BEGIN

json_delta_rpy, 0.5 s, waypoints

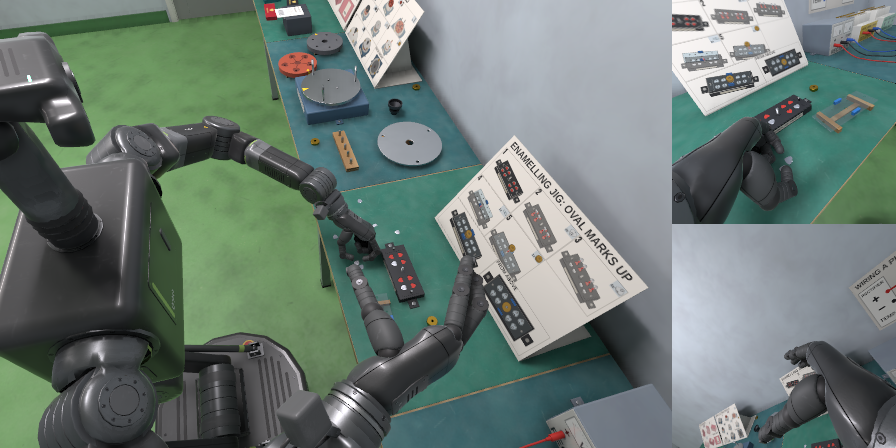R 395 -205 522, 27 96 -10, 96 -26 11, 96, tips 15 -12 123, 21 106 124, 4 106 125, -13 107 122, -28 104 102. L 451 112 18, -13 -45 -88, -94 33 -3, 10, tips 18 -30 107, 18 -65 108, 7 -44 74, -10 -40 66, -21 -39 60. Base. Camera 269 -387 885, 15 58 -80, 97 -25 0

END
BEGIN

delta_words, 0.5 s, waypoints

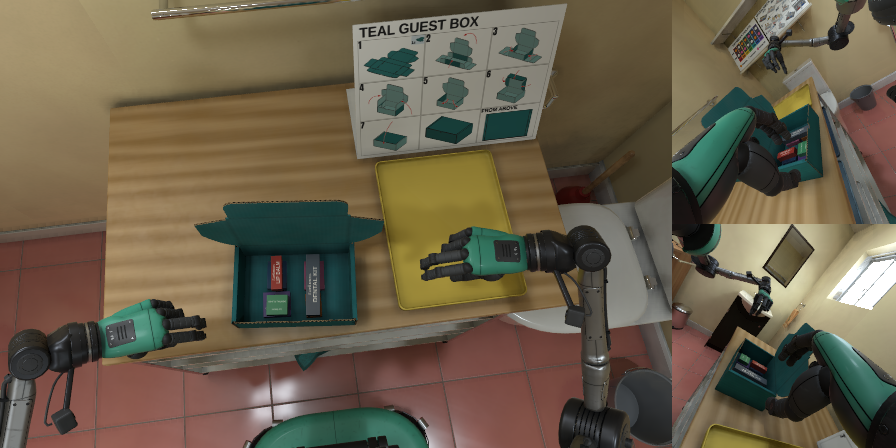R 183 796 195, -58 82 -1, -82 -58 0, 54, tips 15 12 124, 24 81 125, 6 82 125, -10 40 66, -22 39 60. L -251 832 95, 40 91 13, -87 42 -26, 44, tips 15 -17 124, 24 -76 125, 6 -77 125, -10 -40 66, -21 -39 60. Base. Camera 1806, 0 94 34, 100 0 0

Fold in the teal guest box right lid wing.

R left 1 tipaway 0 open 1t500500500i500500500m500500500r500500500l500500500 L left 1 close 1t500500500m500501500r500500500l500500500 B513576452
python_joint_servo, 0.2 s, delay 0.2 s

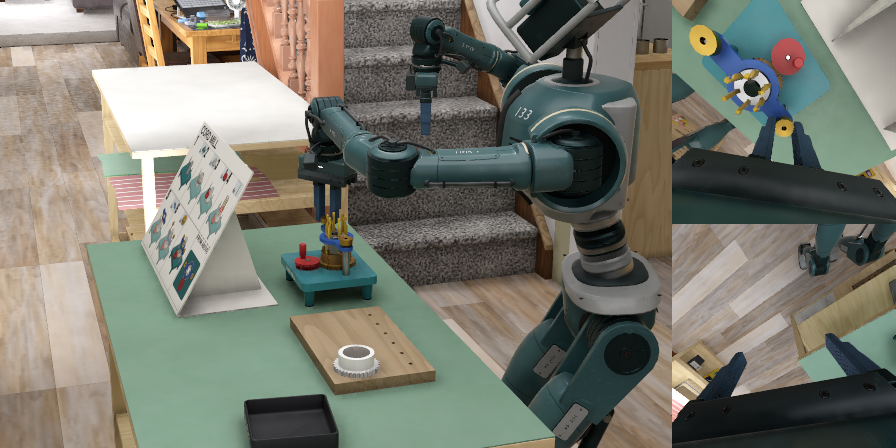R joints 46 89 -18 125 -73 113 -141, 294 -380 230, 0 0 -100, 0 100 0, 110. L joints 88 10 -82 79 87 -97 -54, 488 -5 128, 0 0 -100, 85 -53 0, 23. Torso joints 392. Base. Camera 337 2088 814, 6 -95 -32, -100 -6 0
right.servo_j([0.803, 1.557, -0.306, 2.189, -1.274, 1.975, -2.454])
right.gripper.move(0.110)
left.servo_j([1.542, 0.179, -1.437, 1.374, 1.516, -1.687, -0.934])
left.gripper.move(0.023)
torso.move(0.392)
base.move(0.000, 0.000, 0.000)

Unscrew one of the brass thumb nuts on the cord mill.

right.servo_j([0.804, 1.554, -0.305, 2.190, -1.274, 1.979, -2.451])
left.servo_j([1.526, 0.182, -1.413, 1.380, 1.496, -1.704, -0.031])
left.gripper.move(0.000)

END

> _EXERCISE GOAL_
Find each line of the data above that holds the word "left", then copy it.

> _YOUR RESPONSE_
R left 1 tipaway 0 open 1t500500500i500500500m500500500r500500500l500500500 L left 1 close 1t500500500m500501500r500500500l500500500 B513576452
left.servo_j([1.542, 0.179, -1.437, 1.374, 1.516, -1.687, -0.934])
left.gripper.move(0.023)
left.servo_j([1.526, 0.182, -1.413, 1.380, 1.496, -1.704, -0.031])
left.gripper.move(0.000)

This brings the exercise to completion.